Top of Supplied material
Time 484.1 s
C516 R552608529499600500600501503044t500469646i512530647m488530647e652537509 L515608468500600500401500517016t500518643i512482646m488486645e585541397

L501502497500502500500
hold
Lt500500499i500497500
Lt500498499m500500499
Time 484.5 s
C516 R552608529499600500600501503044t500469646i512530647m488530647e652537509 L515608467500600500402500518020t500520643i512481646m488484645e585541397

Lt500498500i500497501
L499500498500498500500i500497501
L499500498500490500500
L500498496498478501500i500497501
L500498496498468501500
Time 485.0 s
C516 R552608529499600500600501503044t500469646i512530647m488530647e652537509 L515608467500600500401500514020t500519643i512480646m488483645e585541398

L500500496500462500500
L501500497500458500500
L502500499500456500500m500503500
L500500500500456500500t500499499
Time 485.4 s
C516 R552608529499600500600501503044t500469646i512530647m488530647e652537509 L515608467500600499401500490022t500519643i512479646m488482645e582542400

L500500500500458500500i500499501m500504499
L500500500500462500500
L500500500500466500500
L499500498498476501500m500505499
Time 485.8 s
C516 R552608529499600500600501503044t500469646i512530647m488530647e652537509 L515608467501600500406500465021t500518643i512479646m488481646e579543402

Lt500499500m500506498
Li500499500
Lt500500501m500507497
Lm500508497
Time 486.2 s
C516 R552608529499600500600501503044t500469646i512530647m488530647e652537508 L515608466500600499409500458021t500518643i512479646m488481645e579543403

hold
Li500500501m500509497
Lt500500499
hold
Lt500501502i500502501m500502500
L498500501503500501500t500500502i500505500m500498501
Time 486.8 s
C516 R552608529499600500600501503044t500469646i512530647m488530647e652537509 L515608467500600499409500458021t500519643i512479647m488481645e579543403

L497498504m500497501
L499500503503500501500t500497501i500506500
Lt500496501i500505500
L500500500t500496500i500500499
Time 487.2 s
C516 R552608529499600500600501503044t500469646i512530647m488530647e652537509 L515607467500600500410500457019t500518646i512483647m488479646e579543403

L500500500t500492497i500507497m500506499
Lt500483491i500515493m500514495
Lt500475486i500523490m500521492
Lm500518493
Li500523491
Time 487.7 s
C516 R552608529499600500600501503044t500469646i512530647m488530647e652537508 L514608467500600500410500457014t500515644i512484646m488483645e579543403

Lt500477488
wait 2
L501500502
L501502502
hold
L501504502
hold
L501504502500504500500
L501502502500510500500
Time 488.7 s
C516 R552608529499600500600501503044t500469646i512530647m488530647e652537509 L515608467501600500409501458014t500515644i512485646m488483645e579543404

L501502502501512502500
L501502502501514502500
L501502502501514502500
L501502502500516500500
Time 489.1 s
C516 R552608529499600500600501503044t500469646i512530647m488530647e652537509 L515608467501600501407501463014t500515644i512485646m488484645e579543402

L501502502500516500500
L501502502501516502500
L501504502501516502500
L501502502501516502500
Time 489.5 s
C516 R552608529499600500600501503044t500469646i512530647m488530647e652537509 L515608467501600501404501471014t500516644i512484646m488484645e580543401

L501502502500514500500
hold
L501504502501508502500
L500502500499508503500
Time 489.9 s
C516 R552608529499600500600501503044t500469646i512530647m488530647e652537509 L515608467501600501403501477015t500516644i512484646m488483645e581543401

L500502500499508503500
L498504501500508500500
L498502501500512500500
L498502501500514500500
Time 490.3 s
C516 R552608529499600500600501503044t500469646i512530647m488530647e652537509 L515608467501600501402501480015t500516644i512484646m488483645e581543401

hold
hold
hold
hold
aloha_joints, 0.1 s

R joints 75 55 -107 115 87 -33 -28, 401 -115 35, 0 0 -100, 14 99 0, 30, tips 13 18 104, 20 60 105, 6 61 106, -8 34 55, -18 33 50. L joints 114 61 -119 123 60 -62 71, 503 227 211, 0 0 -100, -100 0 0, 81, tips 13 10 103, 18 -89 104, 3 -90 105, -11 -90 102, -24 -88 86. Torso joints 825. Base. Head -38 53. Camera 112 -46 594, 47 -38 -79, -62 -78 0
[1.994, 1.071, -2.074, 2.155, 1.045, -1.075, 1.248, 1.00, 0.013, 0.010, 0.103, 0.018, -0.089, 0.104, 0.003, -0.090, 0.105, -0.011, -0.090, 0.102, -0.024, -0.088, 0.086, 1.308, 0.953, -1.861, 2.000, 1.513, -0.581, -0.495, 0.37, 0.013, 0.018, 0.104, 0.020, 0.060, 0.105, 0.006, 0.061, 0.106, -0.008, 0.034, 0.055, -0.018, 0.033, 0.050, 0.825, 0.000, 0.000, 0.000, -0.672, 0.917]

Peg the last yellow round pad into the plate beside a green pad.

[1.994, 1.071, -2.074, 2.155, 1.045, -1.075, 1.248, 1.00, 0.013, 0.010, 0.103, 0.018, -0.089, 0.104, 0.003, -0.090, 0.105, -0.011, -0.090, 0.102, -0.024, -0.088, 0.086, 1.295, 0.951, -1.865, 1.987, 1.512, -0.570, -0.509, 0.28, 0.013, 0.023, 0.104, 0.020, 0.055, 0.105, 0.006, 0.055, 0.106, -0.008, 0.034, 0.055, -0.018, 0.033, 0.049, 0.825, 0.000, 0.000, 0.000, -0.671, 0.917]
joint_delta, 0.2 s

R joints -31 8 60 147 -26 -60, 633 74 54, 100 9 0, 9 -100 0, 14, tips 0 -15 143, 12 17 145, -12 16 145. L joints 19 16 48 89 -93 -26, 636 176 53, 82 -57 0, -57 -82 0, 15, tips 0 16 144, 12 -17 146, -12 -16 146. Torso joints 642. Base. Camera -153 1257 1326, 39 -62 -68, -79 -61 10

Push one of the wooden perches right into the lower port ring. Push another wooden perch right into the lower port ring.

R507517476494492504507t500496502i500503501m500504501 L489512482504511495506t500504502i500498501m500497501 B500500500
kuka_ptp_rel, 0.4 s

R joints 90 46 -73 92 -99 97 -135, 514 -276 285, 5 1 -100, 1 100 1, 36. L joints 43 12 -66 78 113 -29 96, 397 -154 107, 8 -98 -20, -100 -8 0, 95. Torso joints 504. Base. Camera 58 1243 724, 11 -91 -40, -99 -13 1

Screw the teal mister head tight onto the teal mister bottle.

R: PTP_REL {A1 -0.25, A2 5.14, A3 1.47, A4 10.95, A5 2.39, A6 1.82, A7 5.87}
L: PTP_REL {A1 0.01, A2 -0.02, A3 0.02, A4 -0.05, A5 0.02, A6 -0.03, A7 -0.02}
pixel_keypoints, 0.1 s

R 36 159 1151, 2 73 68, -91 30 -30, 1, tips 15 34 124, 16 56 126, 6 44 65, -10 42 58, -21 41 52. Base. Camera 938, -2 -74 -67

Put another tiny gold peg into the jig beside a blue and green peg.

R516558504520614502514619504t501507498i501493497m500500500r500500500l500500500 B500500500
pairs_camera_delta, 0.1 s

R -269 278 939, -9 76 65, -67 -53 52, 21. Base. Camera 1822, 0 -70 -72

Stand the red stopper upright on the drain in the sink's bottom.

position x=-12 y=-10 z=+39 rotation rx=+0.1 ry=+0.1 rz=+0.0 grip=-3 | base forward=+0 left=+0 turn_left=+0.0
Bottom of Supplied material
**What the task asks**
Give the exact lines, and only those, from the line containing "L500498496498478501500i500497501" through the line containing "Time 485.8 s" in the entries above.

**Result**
L500498496498478501500i500497501
L500498496498468501500
Time 485.0 s
C516 R552608529499600500600501503044t500469646i512530647m488530647e652537509 L515608467500600500401500514020t500519643i512480646m488483645e585541398

L500500496500462500500
L501500497500458500500
L502500499500456500500m500503500
L500500500500456500500t500499499
Time 485.4 s
C516 R552608529499600500600501503044t500469646i512530647m488530647e652537509 L515608467500600499401500490022t500519643i512479646m488482645e582542400

L500500500500458500500i500499501m500504499
L500500500500462500500
L500500500500466500500
L499500498498476501500m500505499
Time 485.8 s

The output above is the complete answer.